Что я мог поделать, дорогой мой? Отвернулся к стене. Она пристроила у меня на груди кубики льда. Я хотел спать, но мой проклятый мозг все время вспоминал. Я хотел уснуть, но мне все время кто-то на ухо нашептывал Микеланджелову «Ночь». Комедия, дорогой мой. Жаль только, что от этого умирают. Вот так, видишь, проходят мои ночи, в лихорадке и снах, дорогой мой, в снах, которые не намного безумнее яви.
* * *
Ночи ледяные и звездные. Окна оставляют открытыми. Говорят, лед и звезды вылечат мои легкие. Заледеневшие ели прижимаются к моей груди, они стоят под моим окном, они мне сказали, что лучше быть елью, а не человеком. По вечерам я читаю Тибулла и вспоминаю одну из моих теток, похороненную на беспечальном, ароматном сплитском кладбище, и сплитского сфинкса, на котором я сидел верхом. Я тогда был весел и юн, и говорил, взобравшись на сфинкса, весело, сам себе: «Танцуйте, ночь уже взошла на колесницу, за колесницей весело несутся звезды, а за ними приходит сон, на паре гнедых, и с ним мрачные видения».
Я лежу и смотрю на ледяные вершины, как они сверкают в багровом лунном свете. Вдалеке гремят орудия. Я держу в руках платочек чужой жены, благоговейно и задумчиво, я, тот, кто никогда так не держал платочек своей. И пока врач часами мне рассказывает о причинах войны, я предчувствую, что умру сентиментально, как артист.
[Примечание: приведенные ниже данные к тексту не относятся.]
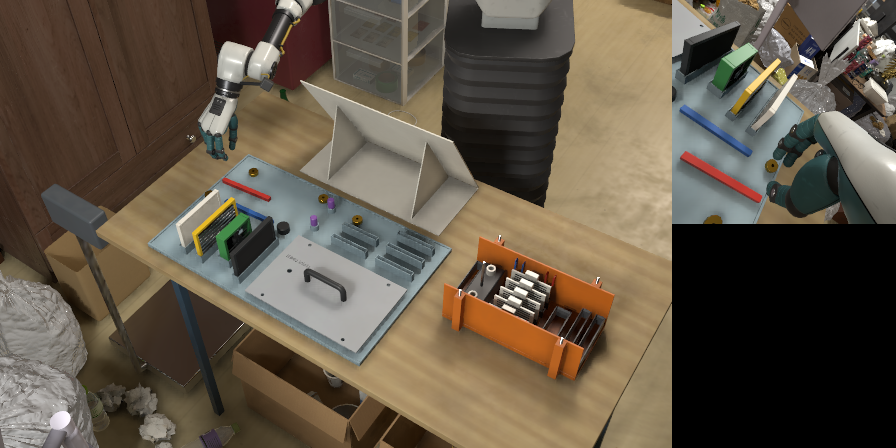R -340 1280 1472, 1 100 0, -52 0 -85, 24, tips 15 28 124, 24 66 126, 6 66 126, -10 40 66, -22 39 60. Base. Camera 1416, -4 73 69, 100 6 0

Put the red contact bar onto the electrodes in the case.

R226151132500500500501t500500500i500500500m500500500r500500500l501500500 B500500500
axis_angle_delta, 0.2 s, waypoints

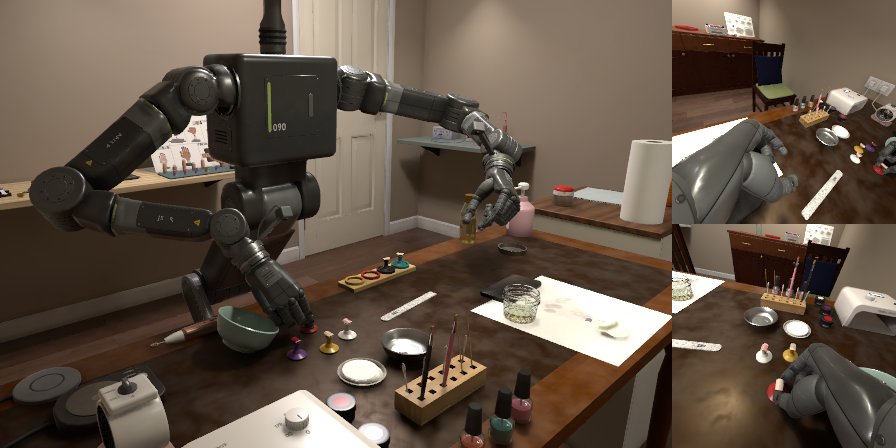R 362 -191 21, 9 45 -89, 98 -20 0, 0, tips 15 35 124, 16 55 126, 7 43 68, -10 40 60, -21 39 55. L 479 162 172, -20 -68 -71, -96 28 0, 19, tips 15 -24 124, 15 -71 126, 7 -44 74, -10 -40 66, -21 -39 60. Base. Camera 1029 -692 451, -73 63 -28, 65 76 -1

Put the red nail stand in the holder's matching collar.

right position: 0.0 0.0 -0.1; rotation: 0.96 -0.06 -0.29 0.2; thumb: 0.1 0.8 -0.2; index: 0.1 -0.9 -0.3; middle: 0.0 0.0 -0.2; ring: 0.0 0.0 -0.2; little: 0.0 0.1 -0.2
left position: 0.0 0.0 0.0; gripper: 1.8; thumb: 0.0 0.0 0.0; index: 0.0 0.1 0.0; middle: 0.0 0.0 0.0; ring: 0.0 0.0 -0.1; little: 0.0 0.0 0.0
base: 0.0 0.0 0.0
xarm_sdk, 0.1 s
Не зная, что меня родила мать, и оказавшись неспособным никому сделать добро, и менее всего себе. Если бы я мог, то вернулся бы туда, где грохочут орудия, и, пройдя русских насквозь, ушел бы далеко, куда-нибудь на Новую Землю, туда, где лед зеленый, вода подо льдом голубая, а снег алый. Там бы я, пораженный многоцветьем, засмотрелся и забыл все.
Живется, как придется, лежу целыми днями. Небо входит по ночам в открытые окна, а холод проникает в меня и засыпает. Все заснеженные ели приникли к моей груди, лечили ее и шептали мне, и учили меня любить мать нашу землю. На заре я просыпался, и, укрытый, вот так, до ушей, наблюдал, как кровь Солнца разливается по лесам. Орлы пролетали над скалами, а где-то в глубине гремели пулеметы каких-то польских резервных полков, что упражнялись по деревням. Весь день мы лежали в снегу. Только поесть мы собирались вместе, стучали зубами от холода и давились молоком и рисовым пудингом. Одна красивая, очень красивая монахиня будила меня, сидела на моей кровати и много болтала. Знаю, однажды я над ней дерзко подшутил. Я хотел ее обнять, она вскрикнула и убежала. Но я заметил, что с того дня она стала ухаживать за мной лучше.